Thursday 23 January 2020

Celebrating Sexuality


Human sexuality is something to do with the person I am, at the very deepest level. I remember once reading comments from a geriatrician, who said that assessing an elderly person’s sense of their sexuality was a way of assessing whether, or not, they still had a sense of personhood. If my own sense of my sexuality is about my personhood, then accepting my own sexuality must go hand in hand with a sense that God accepts and loves me as I am. There is no moral question about who I am, but there will be moral questions to answer about how I treat others and whether my relationships with others are creative and affirming, or destructive and abusive.

Sex is not about what I do, to whom and with what, as if human sexuality can be stripped back to focus only on what I do with my dangly bits. Such a view of sex lacks any depth or understanding of human nature. Any teaching on sexuality needs to be wider and deeper and to focus on what it means to be human and therefore sexual. It follows that seeing the face of Christ in every person I meet must mean accepting their humanity, their personhood and their sexuality. Again, if we seek to proclaim a renewed creation, in terms of the Kingdom of Heaven, we will want to speak to what builds society and how our expressions of sexuality might be creatively person-building and not destructive either to ourselves or to others.

Without seeking to police the lives of others, as Christians we will want to share our joy in human sexuality and promote loving and stable relationships between those who seek to celebrate a deep and committed relationship with another. Without seeking to condemn, or even demonize, those growing towards mature and committed relationships (and often making mistakes on the way), Christians will want to point to the example of Christ and the transforming power of living in a relationship of sacrificial love towards another. What we point to, by way of illustrating an ideal, is important, just as how we do that. We need to hold up what is beautiful and what we celebrate, rather than denouncing the sexuality and relationships of others.
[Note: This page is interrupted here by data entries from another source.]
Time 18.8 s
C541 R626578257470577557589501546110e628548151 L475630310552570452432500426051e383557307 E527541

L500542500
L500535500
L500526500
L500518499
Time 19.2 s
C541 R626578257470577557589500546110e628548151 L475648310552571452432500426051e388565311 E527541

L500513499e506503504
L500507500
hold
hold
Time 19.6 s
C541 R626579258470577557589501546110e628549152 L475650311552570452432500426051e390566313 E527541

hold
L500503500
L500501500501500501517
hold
Just as talking about sex, as if this is simply a matter of genitals, is narrow-minded and unhelpful, so using terms like ‘heterosexual-marriage’ really fails to do justice to a beauty we are seeking to celebrate. Marriage, between a man and a woman, is not beautiful, creative, person-building or Christlike, if the relationship is soured by power-games and abuse. A loving, creative, affirming and self-giving relationship, lived out over many years by two people of the same gender, may well reveal something of the love of God and be a place where true joy can be found. That is certainly something that has been thrown into sharp focus for me when conducting funerals and dealing with pastoral sensitivity to the surviving partner.

I recall the memorial service, in Salisbury Cathedral, for John Austin Baker, who was once our bishop. Bishop Peter Selby, speaking of Bishop John’s scholarly mind and open-minded search for truth, said that John had been the main writer of ‘Issues in Human Sexuality’, which (somehow) is still upheld as some kind of authoritative statement on human sexuality. Yet within a month, Bishop Peter said, Bishop John had declared that the arguments in this document are unsustainable. We cling to an unsustainable and joyless position, like a drowning person might cling to an inadequate lifebuoy. We could be proclaiming the joy of being fully human, in all the beauty of our God-given sexuality, and seeking to share what it means to find liberation and new life as people who know in our lives a love that will give all for us.